Yoksa namaz şevkiyle edep dersini alanlar, yıllardır tarumar ettiğiniz değerleri yeniden diriltir; menfaat kapışmasında develeri hamutlarıyla nasıl yuttuğunuzu deşifre ederler tedirginliği mi sizi böyle davranmaya itiyor?
Yoksa üflemekle söndüreceğine inandığınız Allah’ın nuru yarasa tabiatlı karanlığınızı dağıtacak korkusuyla son salvolarınız mı bunlar?
Yoksa manevi açıdan kemal yollarına revan olan bizlere bu hoşlukları emredenin namazımız olduğu şaşkınlığı mı içindesiniz?

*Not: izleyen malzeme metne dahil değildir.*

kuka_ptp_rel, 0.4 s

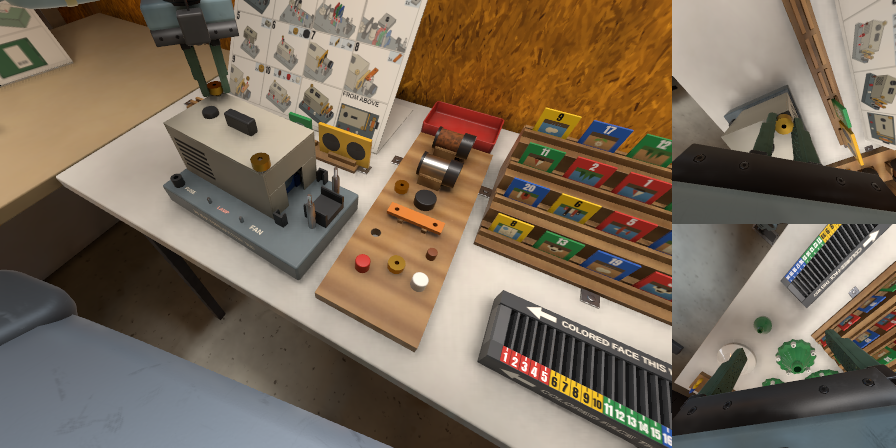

O halde size yeni malzemeler(!) oluştursun diye namazımızın bize daha neleri emrettiği noktasında Kuran diliyle ipuçları vereyim. Lazım oldukça tepe tepe kullanırsınız:
Namazımız bize gayba inanmayı, infak etmeyi, zekât vermeyi, zorluklara sabretmeyi emreder.
Namazımız, kendisinin Allah için çok büyük eylem olduğunu ilan eder. Öyle ki bu namaz, kalbi Allah’a karşı saygıyla ürperenlerden başkasına ağır gelir. Namazımız, bize her yerde iyi olmayı; herkese iyilik yapmayı; anne-baba, akraba, komşu, arkadaşa güzel ilişkileri, onlarla meşvereti emreder.
Namazımız, nimetin hakikisine erişmek için ev, çarşı, sokak, okul, kışla, işyeri her nerede olursak olalım yüzümüzü Allah’a çevirmeyi, ibadeti emreder. Allah sevgisinin önüne geçip bizi namazdan alıkoyan tüm ilgi, iş, kazanç ve de kişilerden kopmayı öğretir.
Namazımız, inananlar için hiçbir korku olamayacağını, kınayıcının kınamasından korkmamayı, gidişattaki aksaklıklardan ötürü üzülmemeyi, mükâfat ve de ecrimizin eksiksiz Allah(c.c)’ın katında olduğu dersini verir.
Namazımız, bedeni ve akli sarhoşluklardan arınmış, abdest ve niyetle temizlenmiş yüz ve yüreklerle kendisini eda etmemiz gerektiğini bize emreder.
Namazımız, bize ikiyüzlülüğü yasaklar. Dostumuzun sadece Allah, Resulü Muhammed ve iman edenler olduğunu bildirir. Zalimlere ve haksızlığı yol tutanlara mazlum adına, hak hakkına sessiz kalmamayı nişan verir.
Namazımız, ancak hidayetle nasiplenince tadılabilecek nice güzellik kazandırır.
Özetle namazımız, Peygamberimiz Hz. Muhammed(s.a.v)’in diliyle: “Gözümün nuru” olduğunu haykırır.